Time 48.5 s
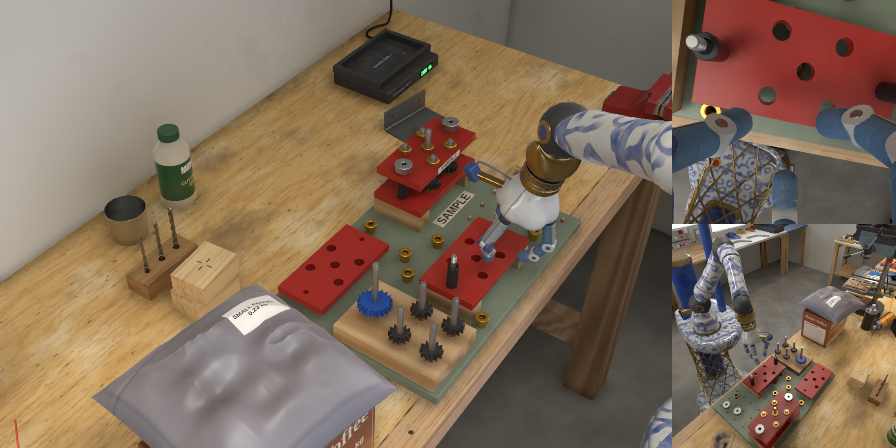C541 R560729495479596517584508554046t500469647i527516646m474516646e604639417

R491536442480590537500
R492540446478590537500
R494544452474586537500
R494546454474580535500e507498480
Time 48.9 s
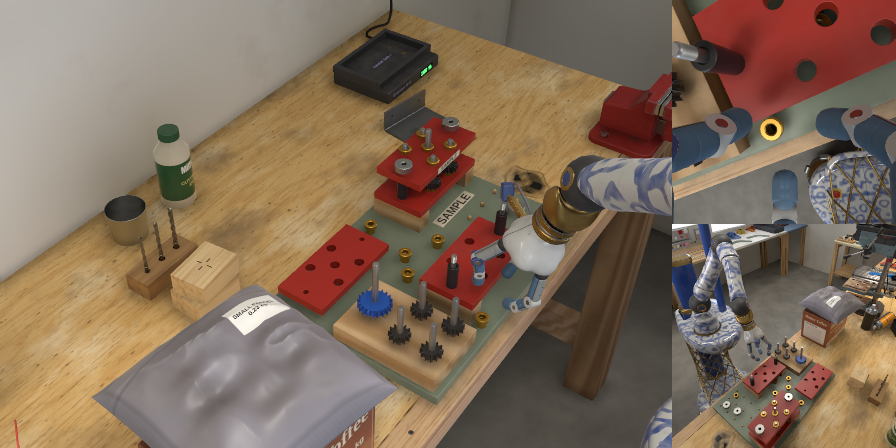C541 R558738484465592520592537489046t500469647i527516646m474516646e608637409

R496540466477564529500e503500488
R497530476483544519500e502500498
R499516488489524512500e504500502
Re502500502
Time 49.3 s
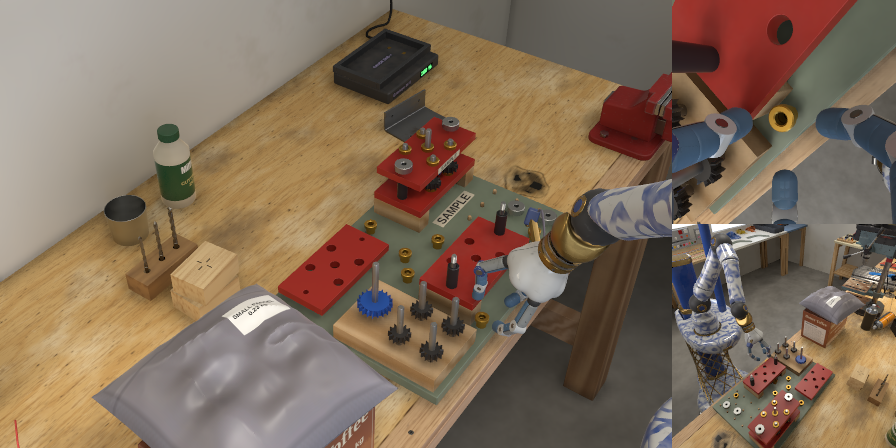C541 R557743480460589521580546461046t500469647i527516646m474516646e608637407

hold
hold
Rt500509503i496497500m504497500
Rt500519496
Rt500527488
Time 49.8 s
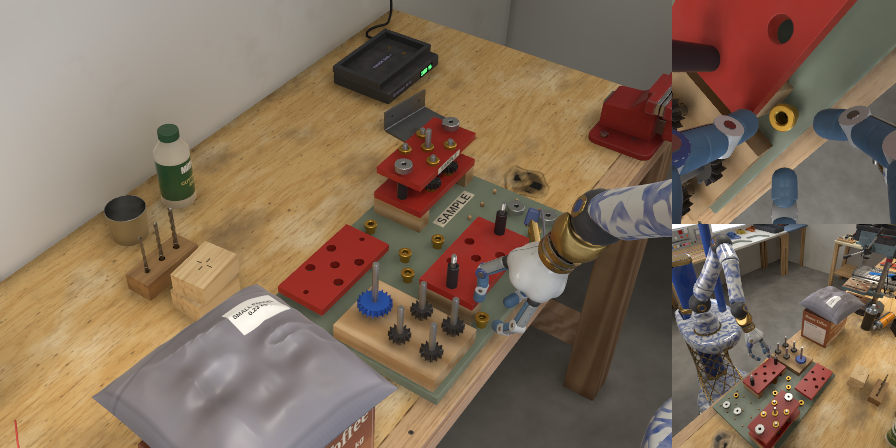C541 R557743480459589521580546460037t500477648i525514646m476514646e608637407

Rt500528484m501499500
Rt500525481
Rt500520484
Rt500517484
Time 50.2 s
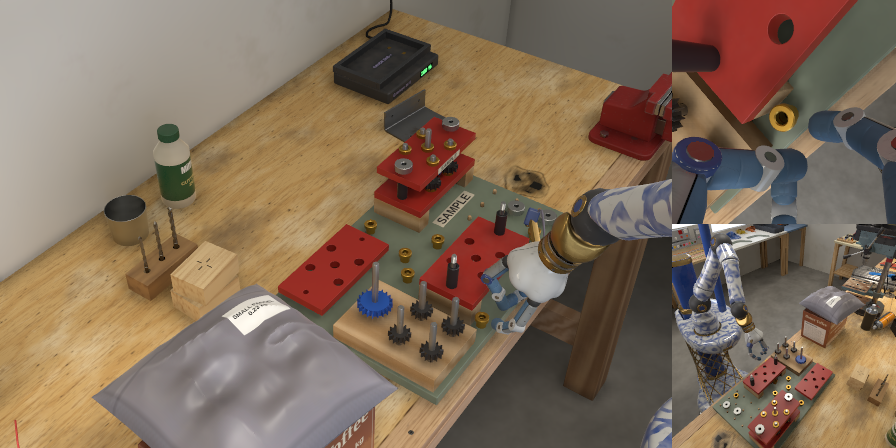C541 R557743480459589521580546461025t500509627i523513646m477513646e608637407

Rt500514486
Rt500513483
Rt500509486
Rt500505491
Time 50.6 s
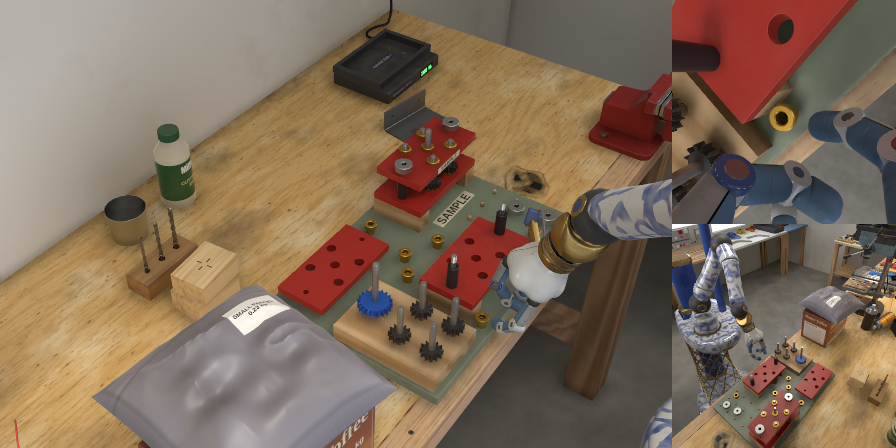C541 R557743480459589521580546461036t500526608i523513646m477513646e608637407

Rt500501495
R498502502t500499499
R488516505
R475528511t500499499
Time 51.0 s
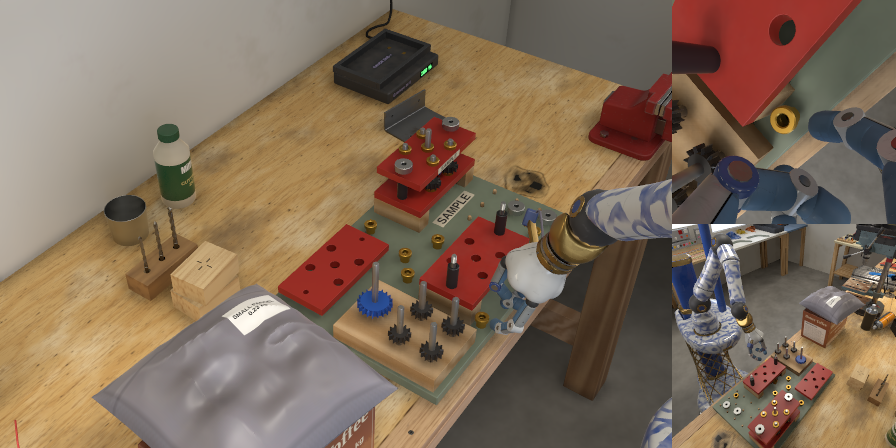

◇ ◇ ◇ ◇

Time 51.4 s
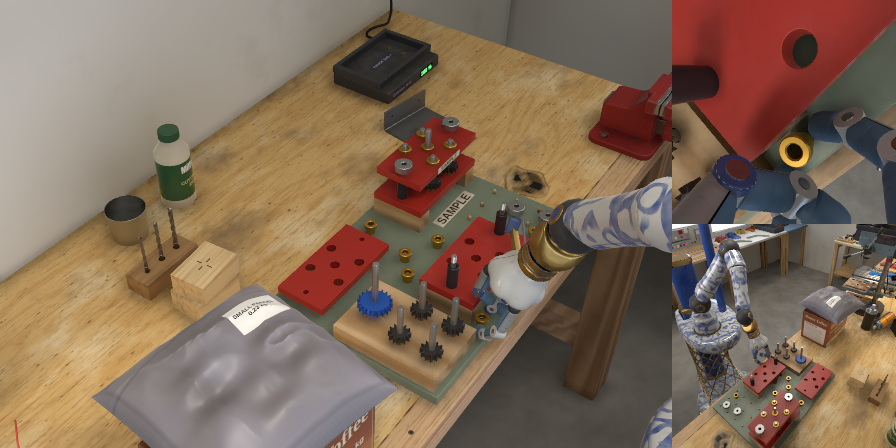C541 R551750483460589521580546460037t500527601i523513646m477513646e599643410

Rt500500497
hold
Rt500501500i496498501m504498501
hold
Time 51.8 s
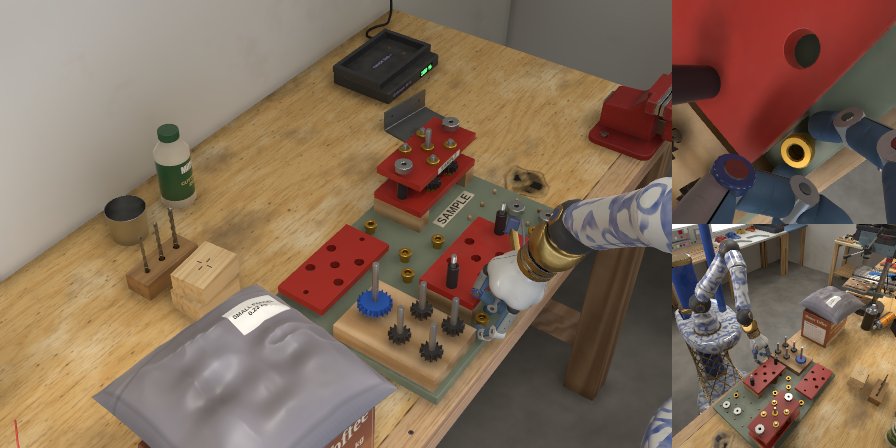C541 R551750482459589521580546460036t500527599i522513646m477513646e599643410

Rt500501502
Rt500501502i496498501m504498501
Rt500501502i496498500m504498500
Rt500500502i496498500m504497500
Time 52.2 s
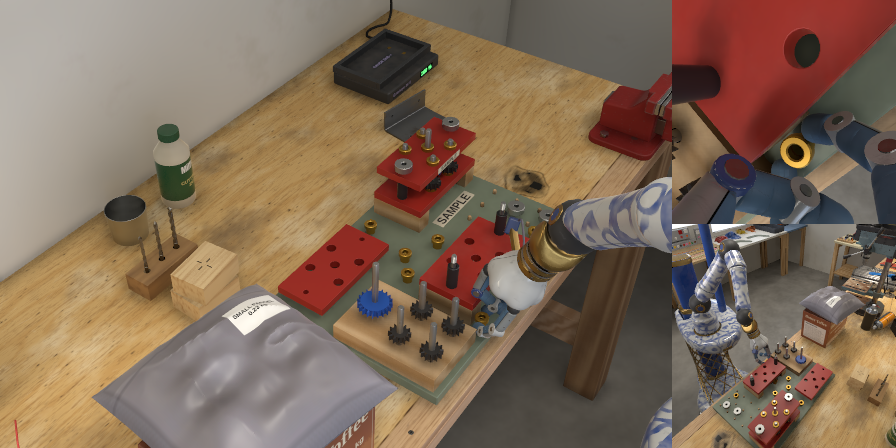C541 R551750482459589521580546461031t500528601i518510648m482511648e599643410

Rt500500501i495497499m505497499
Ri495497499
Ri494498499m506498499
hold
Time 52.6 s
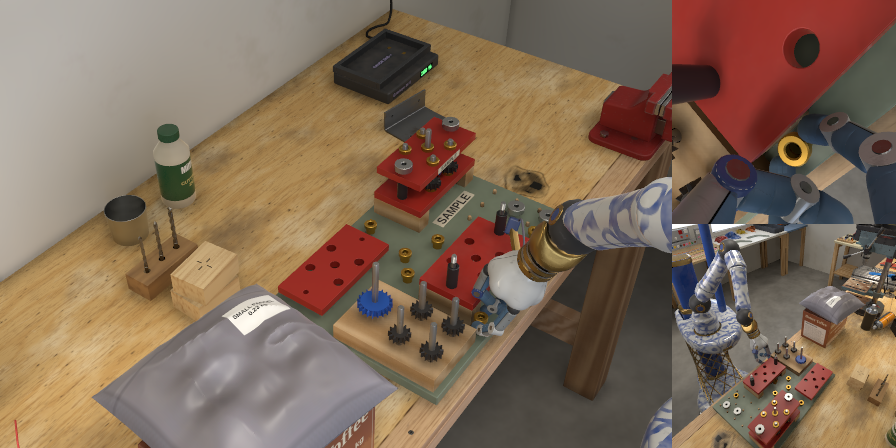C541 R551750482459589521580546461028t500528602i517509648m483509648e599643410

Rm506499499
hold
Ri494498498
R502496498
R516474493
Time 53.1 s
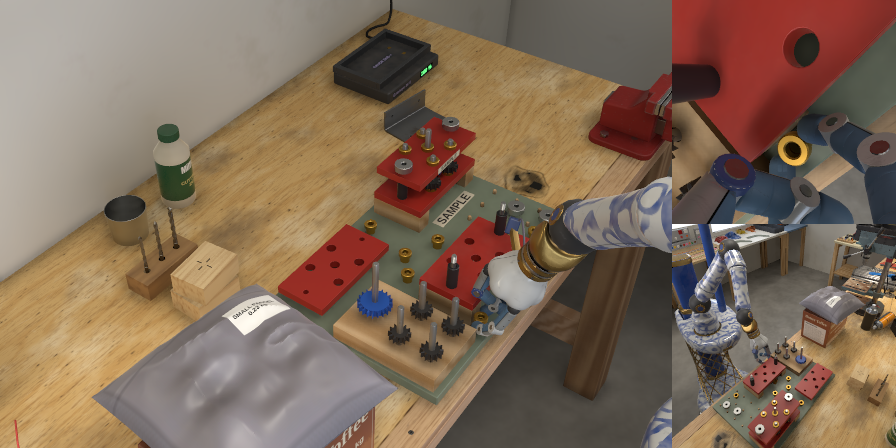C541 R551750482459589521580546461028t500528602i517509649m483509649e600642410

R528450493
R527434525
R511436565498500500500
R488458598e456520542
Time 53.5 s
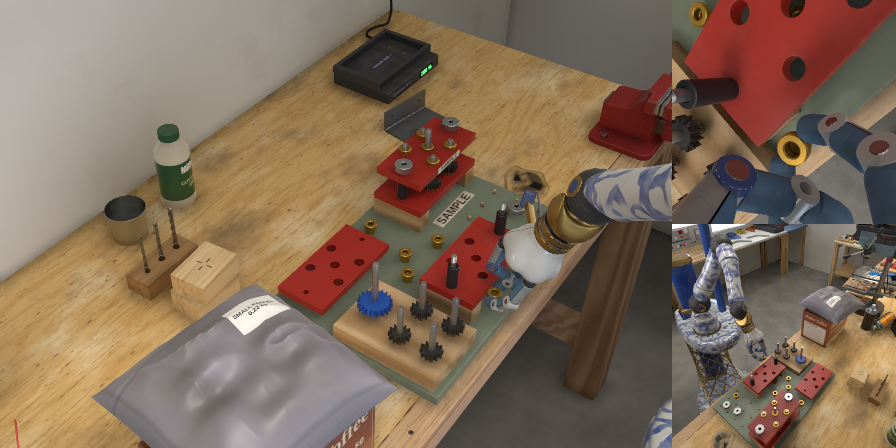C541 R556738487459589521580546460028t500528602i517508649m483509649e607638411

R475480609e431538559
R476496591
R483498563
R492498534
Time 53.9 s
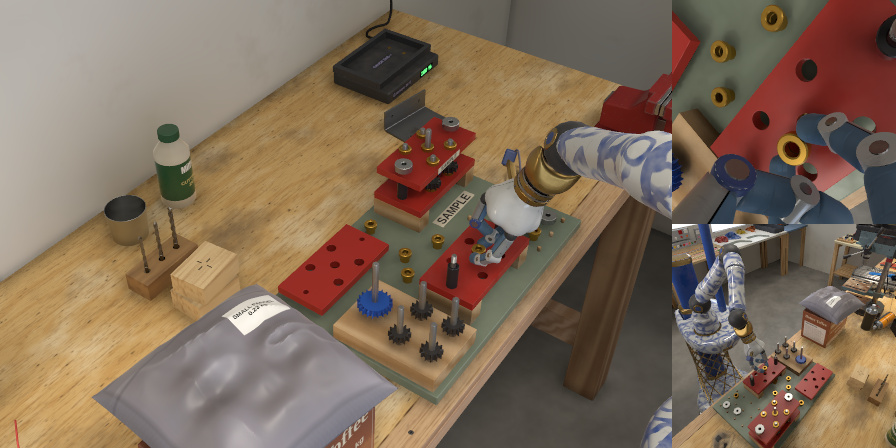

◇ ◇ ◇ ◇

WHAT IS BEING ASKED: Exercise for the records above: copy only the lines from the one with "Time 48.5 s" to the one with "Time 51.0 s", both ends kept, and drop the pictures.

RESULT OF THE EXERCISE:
Time 48.5 s
C541 R560729495479596517584508554046t500469647i527516646m474516646e604639417

R491536442480590537500
R492540446478590537500
R494544452474586537500
R494546454474580535500e507498480
Time 48.9 s
C541 R558738484465592520592537489046t500469647i527516646m474516646e608637409

R496540466477564529500e503500488
R497530476483544519500e502500498
R499516488489524512500e504500502
Re502500502
Time 49.3 s
C541 R557743480460589521580546461046t500469647i527516646m474516646e608637407

hold
hold
Rt500509503i496497500m504497500
Rt500519496
Rt500527488
Time 49.8 s
C541 R557743480459589521580546460037t500477648i525514646m476514646e608637407

Rt500528484m501499500
Rt500525481
Rt500520484
Rt500517484
Time 50.2 s
C541 R557743480459589521580546461025t500509627i523513646m477513646e608637407

Rt500514486
Rt500513483
Rt500509486
Rt500505491
Time 50.6 s
C541 R557743480459589521580546461036t500526608i523513646m477513646e608637407

Rt500501495
R498502502t500499499
R488516505
R475528511t500499499
Time 51.0 s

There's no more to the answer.